Il dialogo tra musica e colore continua così a generare immagini. L’iconema della mia pittura è
costituito da forme figurative essenziali che si imprimono nella memoria visiva e ritornano, variate
e intensificate, all’interno di una libertà espressiva sempre rinnovata».
La pittura improvvisata di Leonildo Bocchino nell’eredità sonora di
Paolo Fresu
La mostra personale di Leonildo Bocchino nasce come un omaggio
all’album Legacy(2024) di Paolo Fresu, pubblicato dall’etichetta
discografica Tǔk Music.
Nel progetto espositivo il pittore sannita intende costruire una rete di
connessioni e di legami tra pittura e dimensione sonora, prendendo
avvio proprio da quei colori sinestetici ai quali Fresu si è ispirato nella
titolazione di alcune delle improvvisazioni presenti nell’album.
I dipinti nascono così come gesti pittorici improvvisati, in una dinamica
che richiama il processo creativo del musicista: se Fresu costruisce il
proprio discorso musicale attraverso l’improvvisazione su un tessuto
sonoro in continua trasformazione, Bocchino trasferisce un analogo
principio performativo nella pittura, trasformando il colore in materia di
relazione e di ascolto visivo.
Il termine legatività nasce dall’esigenza di individuare una categoria
capace di restituire in lingua italiana la complessità semantica racchiusa
nel concetto inglese legacy. Più che indicare una semplice eredità o un
lascito, legacy rimanda infatti a un processo dinamico di trasmissione:
ciò che un’opera, un gesto artistico o una pratica culturale consegna al
tempo continuando a generare relazioni, interpretazioni e nuove forme
di vita simbolica.
La proposta di legatività prende forma a partire dall’ascolto e dalla
riflessione sull’album Legacy di Paolo Fresu, progetto musicale
costruito come una trama di incontri, memorie e improvvisazioni
condivise che attraversano l’intera parabola artistica del trombettista.
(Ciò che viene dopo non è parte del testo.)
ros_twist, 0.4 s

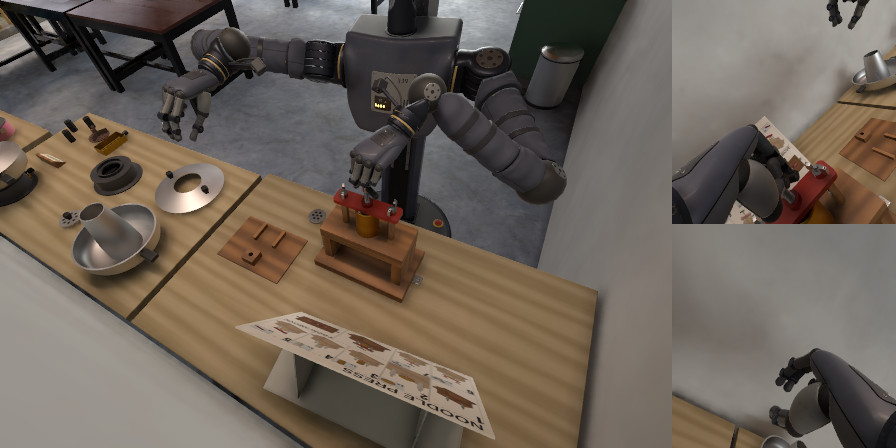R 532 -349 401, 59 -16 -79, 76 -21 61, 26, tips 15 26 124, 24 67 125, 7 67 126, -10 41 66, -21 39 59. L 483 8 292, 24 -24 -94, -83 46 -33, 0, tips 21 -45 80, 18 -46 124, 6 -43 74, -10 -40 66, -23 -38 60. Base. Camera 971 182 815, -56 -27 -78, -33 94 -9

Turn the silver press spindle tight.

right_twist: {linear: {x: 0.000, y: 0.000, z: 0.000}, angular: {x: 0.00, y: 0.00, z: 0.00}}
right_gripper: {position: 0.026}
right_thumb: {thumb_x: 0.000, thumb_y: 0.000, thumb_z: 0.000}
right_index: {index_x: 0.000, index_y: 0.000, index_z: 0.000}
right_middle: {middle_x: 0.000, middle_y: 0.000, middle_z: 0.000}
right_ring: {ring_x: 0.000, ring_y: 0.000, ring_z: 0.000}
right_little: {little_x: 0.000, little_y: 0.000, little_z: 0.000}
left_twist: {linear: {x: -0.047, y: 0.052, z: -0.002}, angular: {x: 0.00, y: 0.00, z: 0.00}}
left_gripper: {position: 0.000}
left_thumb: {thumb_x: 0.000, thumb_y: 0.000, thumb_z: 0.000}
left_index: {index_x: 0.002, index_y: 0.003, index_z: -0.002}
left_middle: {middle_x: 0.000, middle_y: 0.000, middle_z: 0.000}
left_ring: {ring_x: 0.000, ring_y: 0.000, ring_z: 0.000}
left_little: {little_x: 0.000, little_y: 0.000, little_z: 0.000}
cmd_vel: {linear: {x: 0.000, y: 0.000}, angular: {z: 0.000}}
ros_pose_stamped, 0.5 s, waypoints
In
questo contesto il titolo non indica soltanto un’eredità, ma piuttosto un
sistema di relazioni vive, sedimentate nel tempo e ancora capaci di
generare senso.
Per rendere tale idea in italiano si è tornati all’etimologia latina
di legacy, riconducibile a legatum, dal verbo legare, nel significato di
“affidare”, “lasciare in eredità”, ma anche “connettere” e “trasmettere”.
Da questa radice nasce il neologismo legatività, costruito per esprimere
la qualità processuale del lascito: non ciò che semplicemente resta, ma
ciò che continua a legarsi al futuro.
La legatività può essere definita come la capacità di un’opera, di un
gesto artistico o di una pratica culturale di trasmettersi nel tempo
generando continuità e relazioni. Essa non coincide con la memoria
statica di un passato, ma con una forma di permanenza dinamica, nella
quale l’esperienza estetica si prolunga oltre il proprio momento
originario, attivando nuove connessioni tra artisti, opere e comunità
interpretanti.
In tal senso, la legatività diviene una possibile categoria
estetica attraverso cui leggere quei processi artistici che trasformano il
lascito in relazione viva, capace di attraversare il tempo.